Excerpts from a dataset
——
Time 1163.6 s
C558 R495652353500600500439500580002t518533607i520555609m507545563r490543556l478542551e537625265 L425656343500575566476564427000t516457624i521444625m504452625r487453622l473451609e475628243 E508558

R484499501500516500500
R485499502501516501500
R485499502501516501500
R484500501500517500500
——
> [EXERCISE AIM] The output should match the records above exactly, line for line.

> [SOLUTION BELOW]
Time 1163.6 s
C558 R495652353500600500439500580002t518533607i520555609m507545563r490543556l478542551e537625265 L425656343500575566476564427000t516457624i521444625m504452625r487453622l473451609e475628243 E508558

R484499501500516500500
R485499502501516501500
R485499502501516501500
R484500501500517500500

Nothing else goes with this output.